Couture recommends that would-be employers start local and build connections with nearby universities and colleges. She also suggested reaching out to faculty or staff responsible for student success, experiential learning or academic affairs. If those connections aren’t readily apparent, find the academic chair of an IT or cybersecurity department. It’s also good practice to look for academic programs that mirror the organization’s skill gaps. For instance, North Carolina partners with Wake Technical Community College and Fayetteville Technical Community College, which are just two of many higher education allies.
A clear, consistent application process, defined participation guidelines and realistic timelines help set expectations — both for students and the agency. Oregon, for example, has even published a workbook to guide agencies through program design and onboarding.
“You need to formalize a process that you think will work best for both parties, make an attempt with it, and then kind of adjust,” Couture said. “We can now point to the parts that worked as we made those adjustments, and that really helped.”

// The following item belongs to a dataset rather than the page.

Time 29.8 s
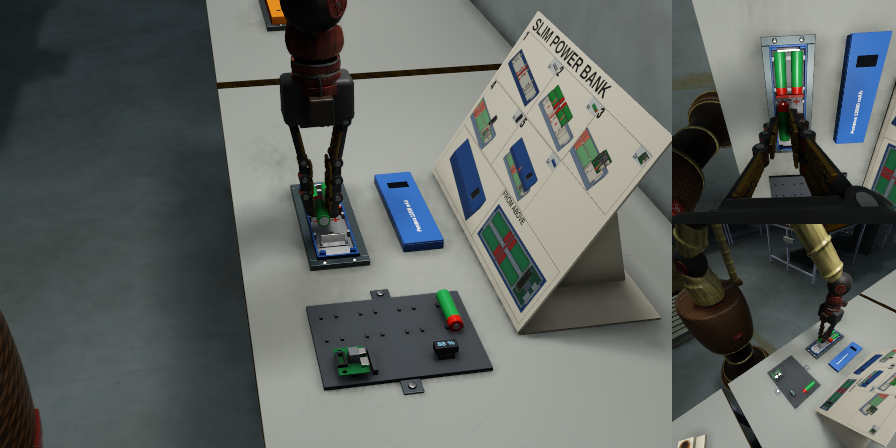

Strong internships require collaboration and communication, staff time, feedback loops and refinement. North Carolina started staffing ad hoc internships, but they moved into a cohort system so that all internships will start and stop at the same time. This was due in part to students who said they wanted to get to know their peers better. Other advice includes paying attention to what works and what doesn’t, gathering metrics when the time comes and taking advantage of existing tools. For instance, interns might apply using the state HR platform or a university website.
“The more that folks in the industry work with their local institutions, the stronger the relationships are going to be, and the easier it will be for the workforce to hire the best prepared,” Couture said. “But really, working closely with institutions really helps create a more robust opportunity and pool of folks — the graduates … early-career folks that the companies keep.”
PLANNING AHEAD
At their best, internships serve students with real-world experience and provide agencies with fresh perspectives and future talent, Couture said. Treating internships as mutually beneficial — rather than a seasonal necessity — is the key to long-term success.

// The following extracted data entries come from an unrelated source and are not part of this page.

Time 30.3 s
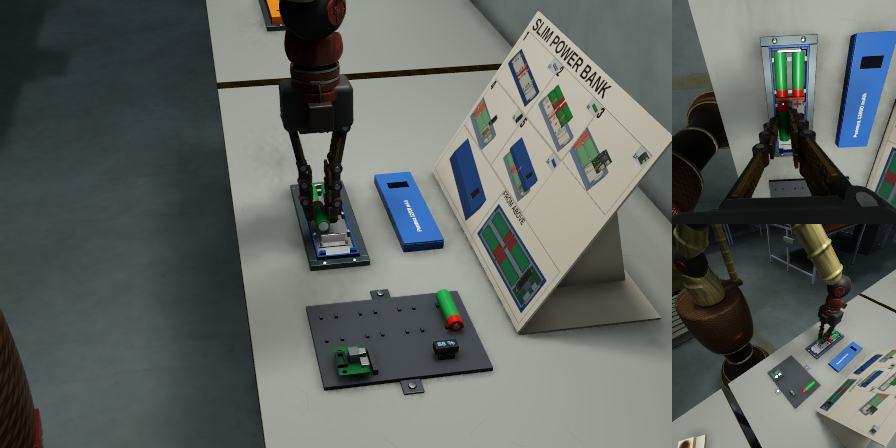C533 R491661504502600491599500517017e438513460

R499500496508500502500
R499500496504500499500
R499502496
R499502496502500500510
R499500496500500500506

Speaking of the long view, as more government IT agencies formalize internship and apprenticeship programs, the focus is shifting from short-term staffing to workforce development. NCDIT’s fall 2025 cohort is set to run through the end of the semester, and HR has launched a new apprenticeship program featuring career paths for cybersecurity, IT generalists and networking. These efforts contribute to continuity for a skilled workforce, which benefits both employer and future employee. McCray, who’s served in the public sector more than 25 years, said these are options as organizations look at succession planning, which benefits new workers, career changers and the agency.
“We have a mission,” Alexander said. “And we can grow you up here.”